Prometheus scrape configuration:

scrape_configs:
  - job_name: 'thinkwatch'
    scrape_interval: 15s
    static_configs:
      - targets: ['thinkwatch:3000']
    metrics_path: /metrics

Security: The /metrics endpoint is unauthenticated. In production, restrict access via network policies or a reverse proxy to prevent exposing internal metrics to untrusted networks.

7.5 Background Tasks#

ThinkWatch runs several background tasks that operate automatically:

TaskIntervalDescription
API key lifecycle managementPeriodicDisables keys that exceed their inactivity timeout
Data retention purgeDailyPermanently deletes soft-deleted records older than data_retention_days
Key expiry notificationsDailyLogs warnings for keys expiring within 7 days

These tasks run within the server process and do not require external schedulers (e.g., cron). They are automatically active when the server starts.


8. Client Configuration Guide#

ThinkWatch includes a built-in Configuration Guide page in the web console at /gateway/guide. This page provides copy-paste setup instructions for connecting various AI client tools to your gateway and auto-detects the gateway URL.

Supported Client Tools#

The Configuration Guide provides ready-to-use instructions for:

  • Claude Code — set ANTHROPIC_BASE_URL to your gateway’s /v1 endpoint (uses the Anthropic Messages API at /v1/messages)
  • Cursor — configure the OpenAI-compatible endpoint in Cursor settings (uses /v1/chat/completions)
  • Continue — configure the provider in ~/.continue/config.json (uses /v1/chat/completions)
  • Cline — configure the API base URL in Cline settings (uses /v1/chat/completions)
  • OpenAI SDK — set OPENAI_BASE_URL and OPENAI_API_KEY environment variables (uses /v1/chat/completions or /v1/responses)
  • Anthropic SDK — set ANTHROPIC_BASE_URL and ANTHROPIC_API_KEY environment variables (uses /v1/messages)
  • cURL — example commands for all three API formats

Gateway API Endpoints#

The gateway (port 3000) serves three API formats on a single port:

EndpointFormatTypical Clients
POST /v1/chat/completionsOpenAI Chat CompletionsCursor, Continue, Cline, OpenAI SDK
POST /v1/messagesAnthropic Messages APIClaude Code, Anthropic SDK
POST /v1/responsesOpenAI Responses APIOpenAI SDK (2025 format)
GET /v1/modelsOpenAI Models listAll clients

All endpoints accept tw- API keys via the Authorization: Bearer header.


9. Upgrading#

9.1 Database Migrations#

Migrations are run automatically when the server starts. The sqlx migrate system tracks which migrations have been applied in a _sqlx_migrations table and only runs new ones.

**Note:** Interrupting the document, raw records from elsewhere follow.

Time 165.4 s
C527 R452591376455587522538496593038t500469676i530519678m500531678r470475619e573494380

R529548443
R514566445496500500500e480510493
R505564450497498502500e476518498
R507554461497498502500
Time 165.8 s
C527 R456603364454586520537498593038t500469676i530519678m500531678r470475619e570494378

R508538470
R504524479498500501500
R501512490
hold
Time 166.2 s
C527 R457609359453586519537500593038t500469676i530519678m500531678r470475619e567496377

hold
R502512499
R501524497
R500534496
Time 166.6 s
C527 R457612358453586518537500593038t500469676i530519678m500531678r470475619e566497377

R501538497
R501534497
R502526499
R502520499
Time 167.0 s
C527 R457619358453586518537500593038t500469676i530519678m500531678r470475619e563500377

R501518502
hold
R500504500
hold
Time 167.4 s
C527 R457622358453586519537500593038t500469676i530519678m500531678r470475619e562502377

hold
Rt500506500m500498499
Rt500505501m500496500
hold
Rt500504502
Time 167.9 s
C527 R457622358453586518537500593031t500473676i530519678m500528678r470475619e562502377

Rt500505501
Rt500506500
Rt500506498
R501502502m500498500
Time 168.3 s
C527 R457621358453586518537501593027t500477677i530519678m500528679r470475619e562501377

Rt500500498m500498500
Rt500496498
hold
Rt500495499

Important: Always back up your database before upgrading to a new version that includes schema changes.

9.2 Rolling Updates (Kubernetes)#

The server is stateless, so rolling updates work out of the box:

# Update the image tag
helm upgrade think-watch deploy/helm/think-watch \
  --set image.server.tag=0.2.0 \
  --reuse-values

Kubernetes will perform a rolling update, starting new pods before terminating old ones. The first new pod to start will run any pending database migrations.

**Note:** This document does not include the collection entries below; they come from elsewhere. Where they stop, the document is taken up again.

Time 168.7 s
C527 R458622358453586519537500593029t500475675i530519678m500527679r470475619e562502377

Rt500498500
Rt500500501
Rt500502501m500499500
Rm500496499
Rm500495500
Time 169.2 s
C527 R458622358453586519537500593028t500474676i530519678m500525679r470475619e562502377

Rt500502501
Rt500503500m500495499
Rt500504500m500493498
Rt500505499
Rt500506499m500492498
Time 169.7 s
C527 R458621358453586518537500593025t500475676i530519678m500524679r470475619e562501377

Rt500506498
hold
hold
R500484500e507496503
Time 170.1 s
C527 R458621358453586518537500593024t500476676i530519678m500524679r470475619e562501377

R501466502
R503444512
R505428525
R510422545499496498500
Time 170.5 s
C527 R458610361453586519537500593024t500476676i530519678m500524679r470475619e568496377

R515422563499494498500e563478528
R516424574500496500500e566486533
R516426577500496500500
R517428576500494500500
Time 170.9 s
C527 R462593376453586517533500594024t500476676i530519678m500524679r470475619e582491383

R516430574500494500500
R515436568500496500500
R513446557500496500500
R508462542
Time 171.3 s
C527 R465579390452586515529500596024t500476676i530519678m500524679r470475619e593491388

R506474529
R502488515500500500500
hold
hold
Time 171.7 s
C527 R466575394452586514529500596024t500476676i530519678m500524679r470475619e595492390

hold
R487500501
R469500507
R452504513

Tip: Set maxSurge: 1 and maxUnavailable: 0 in your deployment strategy to ensure zero downtime during upgrades.

9.3 Docker Compose Updates#

# Pull new images or rebuild
docker compose -f deploy/docker-compose.yml --env-file .env.production build

# Restart with new images (database migrations run on startup)
docker compose -f deploy/docker-compose.yml --env-file .env.production up -d

9.4 Breaking Changes Policy#

  • Patch versions (0.1.x): Bug fixes only. No migration changes. Safe to upgrade without review.
  • Minor versions (0.x.0): May include new migrations that add tables or columns. Always backward-compatible. Review the changelog.
  • Major versions (x.0.0): May include breaking API changes, destructive migrations, or configuration changes. Read the upgrade guide carefully before proceeding.

Check the project changelog or release notes for migration details before upgrading.